Denote by $g: \R ^d \times \R ^n \to \R $ the joint density for $(x, y)$.¹ Denote the conditional density for $x$ given $y$ by $g_{x \mid y}: \R ^d \times \R ^n \to \R $. In this setting, $g_{x \mid y}$ is called the posterior density, $g_{x}$ is called the prior density, and $g_{y \mid x}$ is called the likelihood density and $g_{y}$ is called the marginal likelihood density.

As usual (and assuming $g_{y} > 0$), the posterior is related to the likelihood, prior and marginal likelihood by

\[ g_{x \mid y} \equiv \frac{g_x g_{y \mid x}}{g_{y}}. \]
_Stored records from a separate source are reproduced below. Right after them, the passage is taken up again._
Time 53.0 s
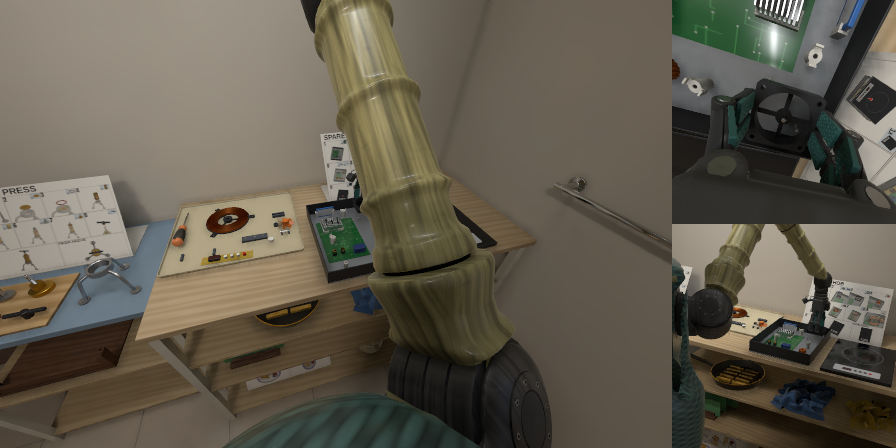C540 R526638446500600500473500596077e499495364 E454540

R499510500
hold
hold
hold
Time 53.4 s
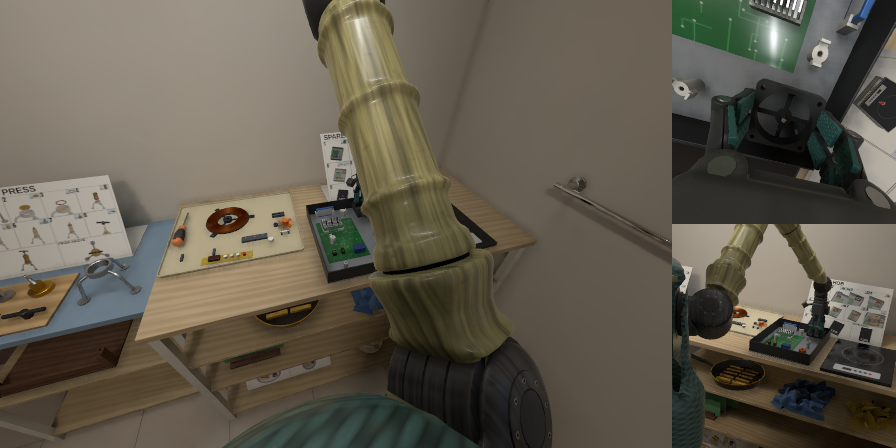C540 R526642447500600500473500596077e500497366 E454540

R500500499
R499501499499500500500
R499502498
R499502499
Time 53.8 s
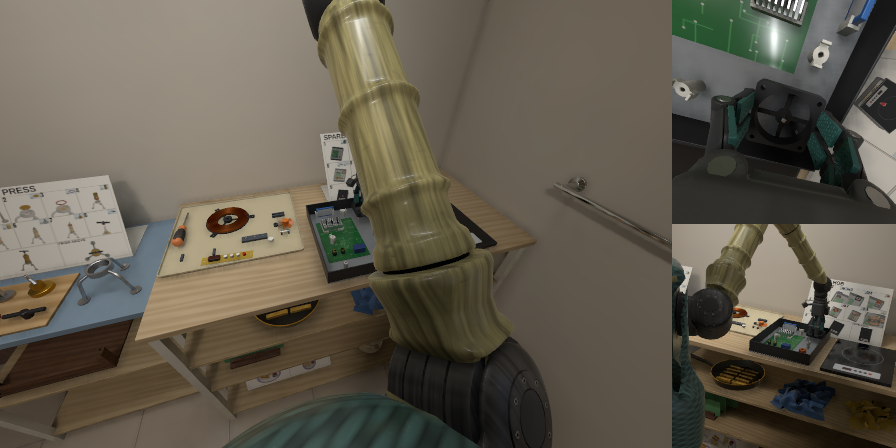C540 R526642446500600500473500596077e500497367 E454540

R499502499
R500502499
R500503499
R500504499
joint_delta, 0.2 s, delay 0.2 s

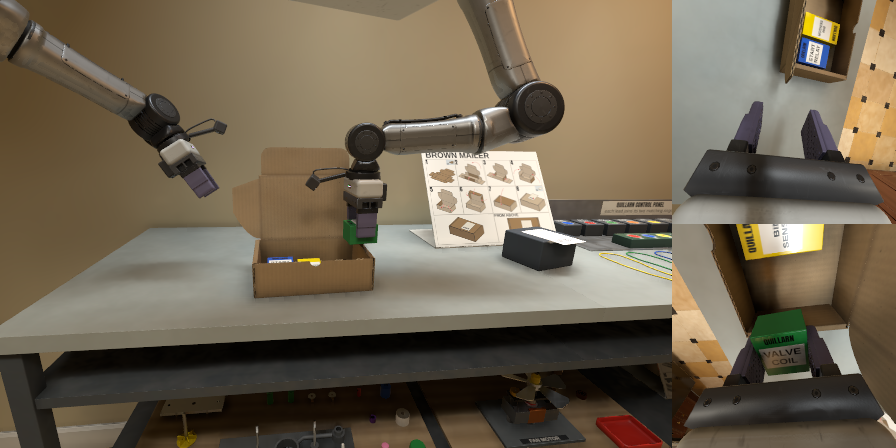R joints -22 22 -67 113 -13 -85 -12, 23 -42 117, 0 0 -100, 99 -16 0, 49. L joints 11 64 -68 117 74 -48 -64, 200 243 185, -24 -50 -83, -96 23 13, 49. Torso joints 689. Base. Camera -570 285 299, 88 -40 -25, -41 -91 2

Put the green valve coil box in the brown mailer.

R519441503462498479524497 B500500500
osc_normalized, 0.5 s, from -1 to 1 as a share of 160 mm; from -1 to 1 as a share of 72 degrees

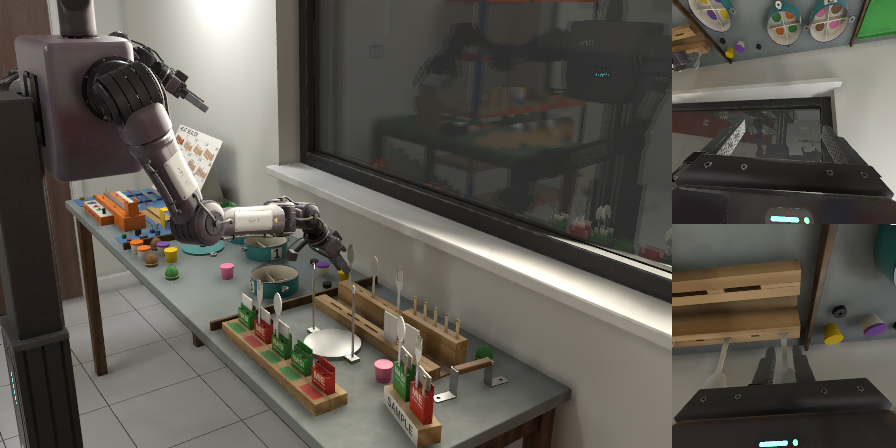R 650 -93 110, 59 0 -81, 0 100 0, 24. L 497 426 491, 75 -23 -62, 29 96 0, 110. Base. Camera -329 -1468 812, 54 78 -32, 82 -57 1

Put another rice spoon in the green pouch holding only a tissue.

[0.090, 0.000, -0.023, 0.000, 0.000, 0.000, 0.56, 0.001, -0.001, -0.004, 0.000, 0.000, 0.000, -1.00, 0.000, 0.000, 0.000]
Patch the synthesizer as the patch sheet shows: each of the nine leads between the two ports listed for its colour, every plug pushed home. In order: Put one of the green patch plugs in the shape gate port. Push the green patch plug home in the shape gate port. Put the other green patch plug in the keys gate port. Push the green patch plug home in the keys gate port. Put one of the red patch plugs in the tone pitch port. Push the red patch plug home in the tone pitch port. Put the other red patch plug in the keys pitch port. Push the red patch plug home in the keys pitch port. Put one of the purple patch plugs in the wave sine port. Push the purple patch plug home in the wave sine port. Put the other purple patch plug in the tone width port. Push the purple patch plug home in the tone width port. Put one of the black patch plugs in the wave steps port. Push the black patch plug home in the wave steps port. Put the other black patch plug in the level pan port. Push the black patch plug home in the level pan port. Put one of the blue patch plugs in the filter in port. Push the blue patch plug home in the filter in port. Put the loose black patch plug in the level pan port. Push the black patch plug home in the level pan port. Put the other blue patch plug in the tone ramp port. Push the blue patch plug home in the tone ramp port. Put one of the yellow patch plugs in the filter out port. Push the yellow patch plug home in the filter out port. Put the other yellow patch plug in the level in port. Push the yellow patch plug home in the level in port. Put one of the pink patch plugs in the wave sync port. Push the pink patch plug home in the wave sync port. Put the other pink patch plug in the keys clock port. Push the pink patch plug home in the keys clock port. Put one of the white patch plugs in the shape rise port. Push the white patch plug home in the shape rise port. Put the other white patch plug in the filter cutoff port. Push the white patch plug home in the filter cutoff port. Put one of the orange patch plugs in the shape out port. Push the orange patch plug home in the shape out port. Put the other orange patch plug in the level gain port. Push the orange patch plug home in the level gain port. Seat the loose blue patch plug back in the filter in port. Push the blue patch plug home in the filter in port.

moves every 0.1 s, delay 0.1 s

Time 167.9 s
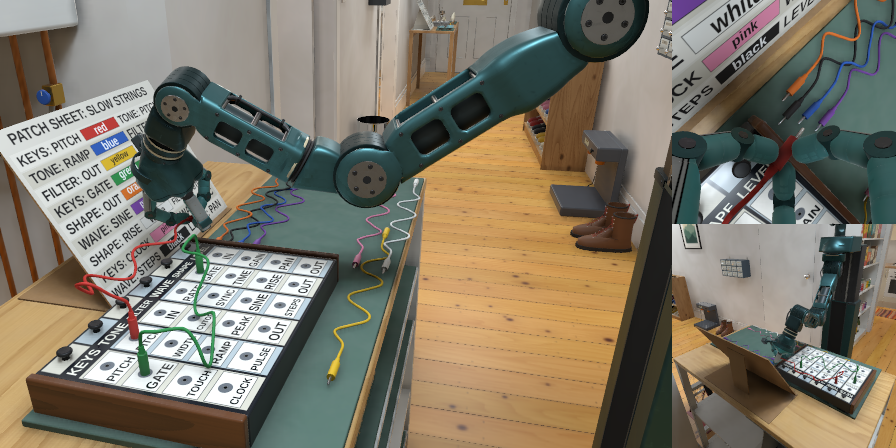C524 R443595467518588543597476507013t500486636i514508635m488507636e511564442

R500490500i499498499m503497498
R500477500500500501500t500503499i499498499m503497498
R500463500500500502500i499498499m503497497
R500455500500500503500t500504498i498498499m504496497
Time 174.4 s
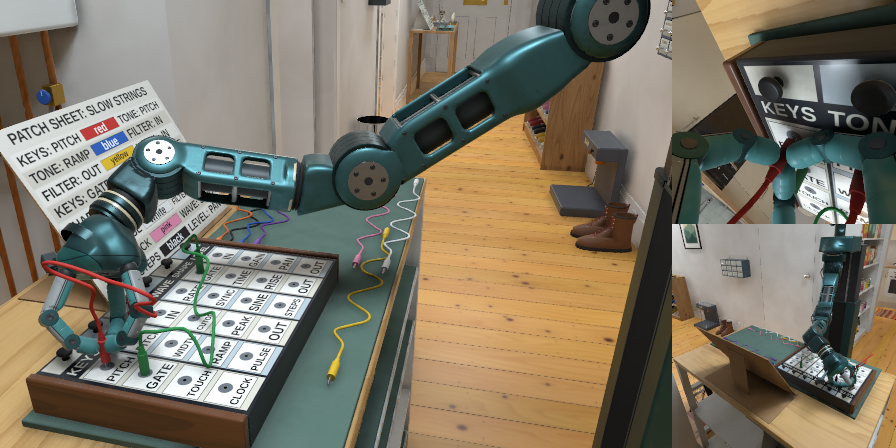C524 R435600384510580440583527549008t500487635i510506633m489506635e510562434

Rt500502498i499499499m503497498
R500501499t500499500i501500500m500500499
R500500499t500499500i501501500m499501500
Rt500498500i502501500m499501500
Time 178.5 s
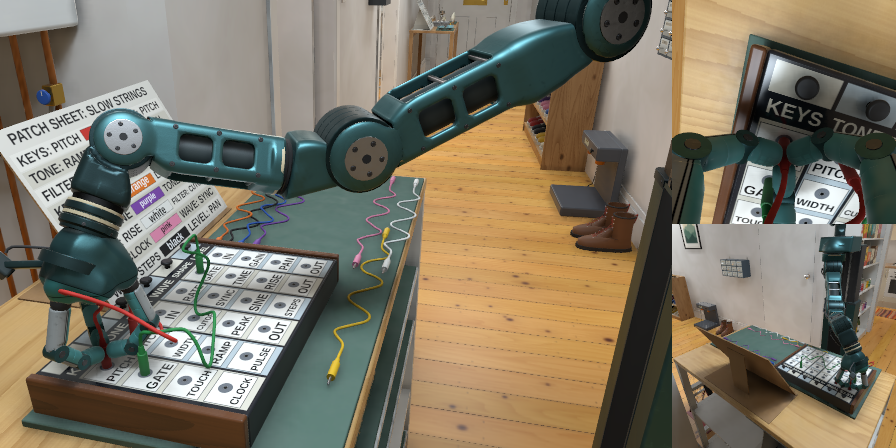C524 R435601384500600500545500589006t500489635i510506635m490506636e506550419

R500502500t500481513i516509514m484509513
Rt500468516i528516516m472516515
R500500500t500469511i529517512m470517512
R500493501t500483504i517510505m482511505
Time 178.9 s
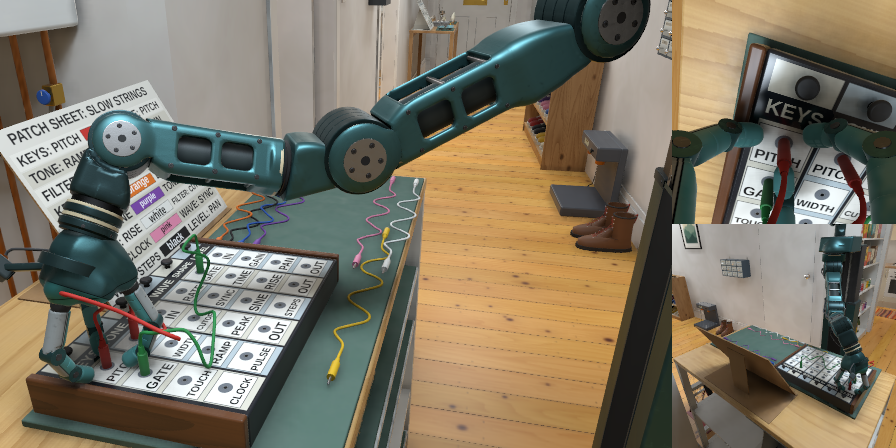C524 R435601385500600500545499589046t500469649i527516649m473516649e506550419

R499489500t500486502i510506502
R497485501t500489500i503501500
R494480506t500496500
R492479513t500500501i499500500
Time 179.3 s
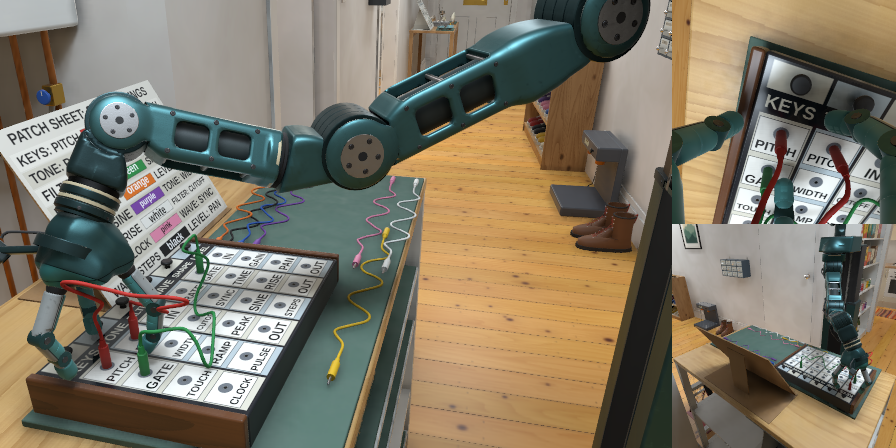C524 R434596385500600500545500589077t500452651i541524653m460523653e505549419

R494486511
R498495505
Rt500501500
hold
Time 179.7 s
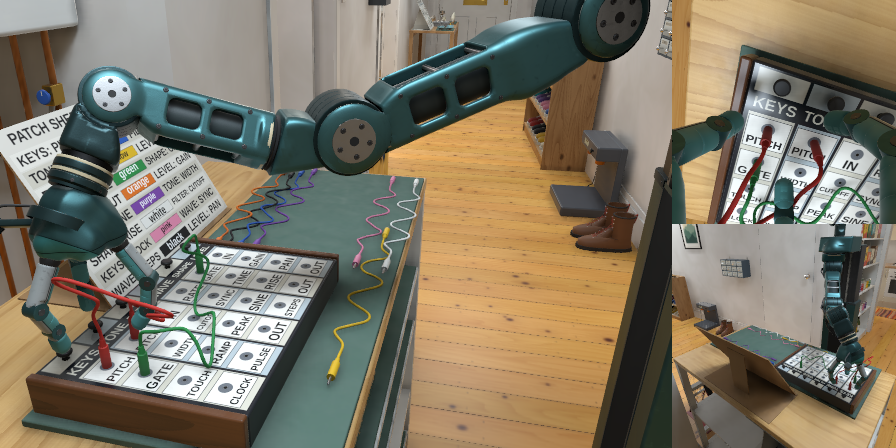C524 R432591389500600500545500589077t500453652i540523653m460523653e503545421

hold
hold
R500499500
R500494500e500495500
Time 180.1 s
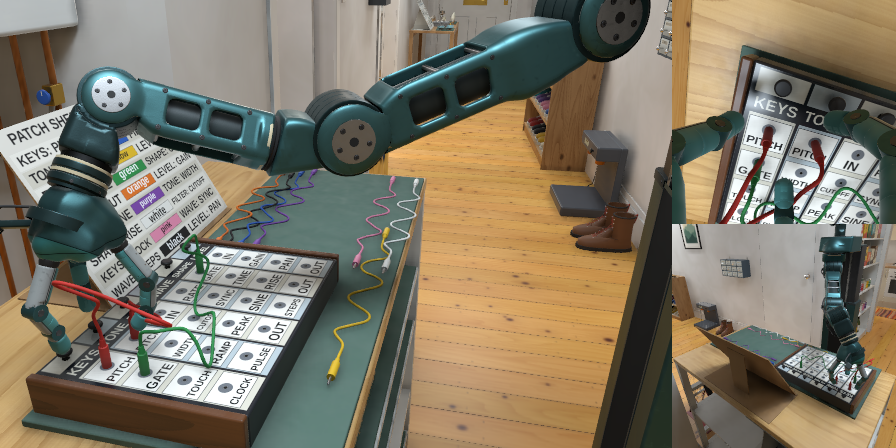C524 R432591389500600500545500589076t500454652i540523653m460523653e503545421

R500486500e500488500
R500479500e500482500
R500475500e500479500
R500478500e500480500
A maximum conditional estimate for $x: \Omega \to \R ^n$ given that $y$ has taken the value $\gamma \in \R ^n$ is a maximizer $\xi \in \R ^d$ of $g_{x \mid y}(\xi , \gamma )$. It is also called the maximum a posteriori estimate or MAP estimate. The maximum conditional estimate is natural, in part, because it also maximizes the joint density, since $g(\xi , \gamma ) = g_y(\gamma ) g_{x \mid y}(\xi , \gamma )$ for all $\xi \in \R ^d$ and $\gamma \in \R ^n$.

Future editions will comment on the existence of such a density. ↩︎